やることも無いので、人形たちを見ていることにした。
人形たちの声が聞こえる。頭に直接話しかけられているように声が響いてくるのだ。俺も元は人形だからだろうか……。
人形師は俺なんかよりもずっと凄くて、人形を作製している段階から声が聞こえる……らしい。本当かどうかは知らないが、それって……気持ち悪くないか?
人形師曰く、
「人形たちの声が聞こえた方が、要望をたくさん叶えられるから好都合だよ!」
……だそうで。
まあ、何であれ俺には関係のない次元の話だ。
「いっ!」
レイスの叫びが聞こえた。俺は慌ててレイスたちのいる部屋へと向かった。
レイスが叫んだ理由。それは針をぶすりと刺してしまっただけだった。結構心配したのに拍子抜けである。
当の本人は慣れない手つきで生地を縫い合わせている。見ていてかなり危なっかしい。
ここに居てもただ時間を無駄に過ごすことになるので、再びあいつらの話を聞いてやることにした。
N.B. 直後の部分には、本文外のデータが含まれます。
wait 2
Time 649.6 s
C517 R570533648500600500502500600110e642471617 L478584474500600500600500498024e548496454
何時間経ったのかは覚えていない。太陽が地平線に隠れ始めようとする頃、レイスは帰途についた。
翌日も太陽が完全に昇って間もない頃にやって来ては、夕方までこの店に居着いた。
そんな日が4日続いた。御陰で4日間も人形師が早起きした。これは驚異的なことである。
そして、ようやく縫いぐるみは完成したのだ。
フェルトで出来たその熊は縫い目が粗く、形も歪だ。お世辞にも綺麗だとは言い難い。……だけど、人形師の作る人形と同じように、どこか嬉しそうに見えた。
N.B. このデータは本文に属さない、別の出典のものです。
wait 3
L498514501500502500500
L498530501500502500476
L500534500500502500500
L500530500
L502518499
「郵便屋さん! これ、届けてよ。あ……でも僕、あいつの住所知らないんだけど……」
「大丈夫だよ。あの手紙の差出人に渡せばいいんだよね」
そうして差し出されたレイスの力作を受け取りながら、確認を取った。
レイスが言うことには、喧嘩別れしてしまった友達に贈る仲直りの印らしい。喧嘩したままレイスの友達は何処かへ引っ越してしまったそうだ。
レイス宛の手紙には、仲直りしたくて無我夢中で綴った想いが籠められていたのだ。
俺は大きくレイスが頷くのを見て、手を小さく振った。
──俺は想いを届けるためにこの場を立ち去った。
その後もレイスは人形師の店に毎日のように訪れていたらしい。
「弟子にして下さい!!」と、猛アタック。
そして俺は人形師に会うたび「お前の所為だ!」と、怒りの刃を喉元に突きつけられレイスの子守をする羽目に……。
……でも、人形師はレイスを嫌がっている訳じゃない。どちらかと言うと楽しそうだし。あの人は素直に表現するのが得意な方ではないのだ。
なんだかんだ言いながら人形師はレイスに様々な人形の作り方だって教えている。
ある時、俺はレイスの作ったウサギの人形を見せてもらった。そのウサギは、もう少し上手く作って欲しかったなあ、なんてぼやいていたのを覚えている。